To further illustrate the simulation process, the model includes subsystems for ancillary loads, such as air conditioning and electronics, which add to the total energy consumption. The power drawn by ancillaries \( P_{\text{anc}} \) is typically constant or speed-dependent, and it reduces the available energy for propulsion. Thus, the net energy for driving \( E_{\text{drive}} \) is:
$$ E_{\text{drive}} = E_{\text{battery}} – \int P_{\text{anc}} \, dt $$
In practice, for an electric SUV, ancillaries can account for 5-10% of total energy use, emphasizing the need for efficient auxiliary systems in design.
The validation of the simulation model involves comparing results with empirical data or established software like ADVISOR. However, as ADVISOR uses outdated cycles, the custom MATLAB/Simulink approach provides more relevant insights for current electric SUV development.
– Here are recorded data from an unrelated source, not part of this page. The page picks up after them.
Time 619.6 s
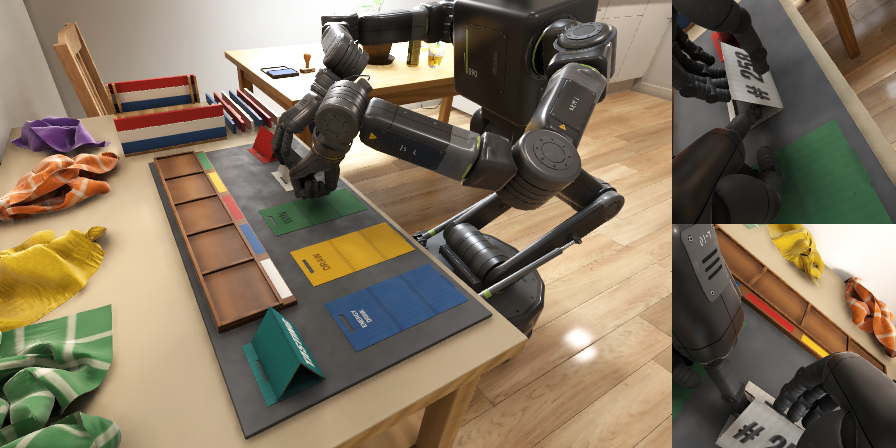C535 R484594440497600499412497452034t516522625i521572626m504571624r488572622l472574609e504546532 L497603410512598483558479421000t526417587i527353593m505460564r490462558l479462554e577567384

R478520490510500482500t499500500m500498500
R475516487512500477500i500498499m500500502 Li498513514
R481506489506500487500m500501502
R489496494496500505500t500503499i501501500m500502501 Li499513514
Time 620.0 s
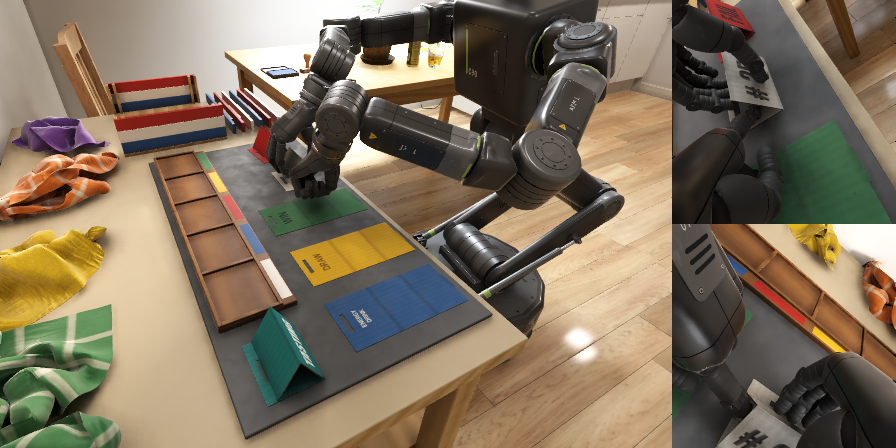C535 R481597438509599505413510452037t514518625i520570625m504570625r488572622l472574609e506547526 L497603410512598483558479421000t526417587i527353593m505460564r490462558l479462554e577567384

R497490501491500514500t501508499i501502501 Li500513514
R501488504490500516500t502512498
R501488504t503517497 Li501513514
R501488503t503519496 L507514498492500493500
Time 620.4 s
The close match between simulated and target speed profiles in NEDC, WLTC, and CLTC-P cycles, as shown in earlier plots, confirms the model’s reliability. This allows for confident application in product development, where accurate range prediction is critical for customer satisfaction and regulatory compliance.
In conclusion, this study demonstrates the significant influence of driving cycles on the economic performance of electric SUVs. Through detailed simulation in MATLAB/Simulink, I have shown that cycles like CLTC-P, with lower average speeds, yield longer ranges compared to WLTC. The electric SUV’s range varies from 398 km under WLTC to 509 km under CLTC-P, highlighting the importance of cycle selection in performance targets. Key factors such as maximum speed and average speed are identified as primary drivers of energy consumption. These findings provide valuable guidance for manufacturers in optimizing electric SUVs for specific markets, ensuring that vehicles meet both regulatory standards and consumer expectations. Future work could explore additional cycles or real-world driving data to further enhance the accuracy and applicability of simulations for electric SUV development.